Our study has a number of limitations. First, while the PEMAT-P scoring system has undergone extensive testing and is validated, it cannot ensure that a material that scores highly would be effective with a given patient population, as the PEMAT-P contents might not fully reflect patients’ perspectives. In our study, the patient education material was graded by ophthalmologists with good knowledge and understanding of cataract surgery. It is possible that the way the patient education material is graded would be different to how patients would grade it. Furthermore, since ‘prompt engineering’ for patient education material to be at a fifth-grade reading level was used in this study, the results might differ from patient search results on LLM chatbots in the real world. The next step would ideally be to do a follow-up study and test AI-generated patient education material on cataract surgery in the real world, with patient participation. Another limitation is that the PEMAT-P scoring can vary depending on the reviewer’s interpretation. We attempted to eliminate this subjectivity in our study through the use of four independent reviewers, with results showing statistically significant fair to excellent inter-rater reliability scores. As mentioned previously, blinding was not feasible in this study, as the PEMAT-P assesses the visual layout as part of its scoring system. Considering these limitations, we believe that this methodology is ideal for its intended purpose. Finally, the understandability and actionability of the educational materials were measured at one distinct time point.
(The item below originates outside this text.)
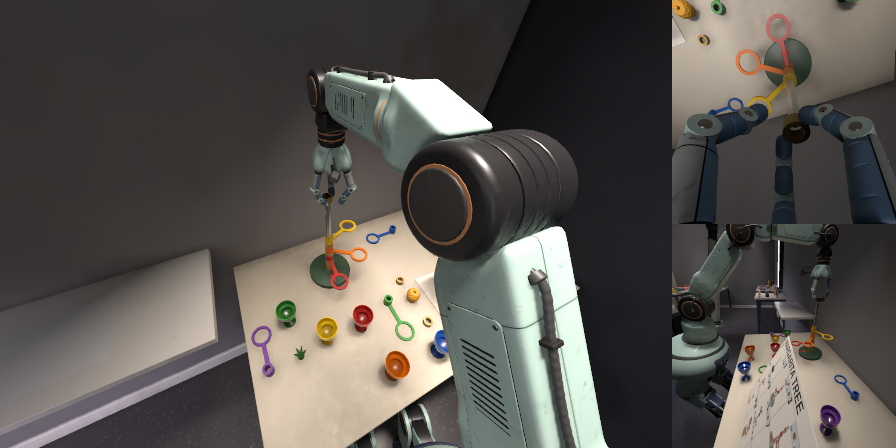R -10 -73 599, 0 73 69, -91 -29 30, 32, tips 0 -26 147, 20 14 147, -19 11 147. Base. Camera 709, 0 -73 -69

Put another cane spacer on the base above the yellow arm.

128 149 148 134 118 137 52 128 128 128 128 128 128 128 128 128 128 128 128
Therefore, longitudinal comparative studies should be conducted to determine improvements, especially since LLM technology is constantly evolving, as evidenced by the imminent arrival of ChatGPT-5.31
This study provides a strong proof of concept for future deployment of AI in ophthalmology and offers valuable guidance to both patients and healthcare providers in selecting between the two main AI chatbots as sources of educational content on cataract surgery. ChatGPT-4 outperformed Google Bard in terms of overall PEMAT-P understandability ratings and adherence to the prompt engineering instruction. No statistically significant difference was found in the PEMAT-P accountability scores, and dangerous information was identified for either LLM chatbots. As mentioned above, the next step would ideally be to do a follow-up study to test AI-generated patient education material on cataract surgery in the real world, with patient participation, alongside longitudinal comparative studies. In particular, it will be important to measure the impact of LLMs on patient education initiatives and understand the impact on the clinical pathway even before medical consultation. For example, future work should assess whether LLMs improve patient satisfaction or rather cause more preoperative anxiety and whether they reduce patient visits or consultation time. Studies assessing the accuracy and consistency, along with the hallucination generation rate, in AI-generated patient education material should also be conducted. Furthermore, it is crucial to assess the cataract surgery patient education material produced in different languages in order to measure the worldwide impact of this LLM technology.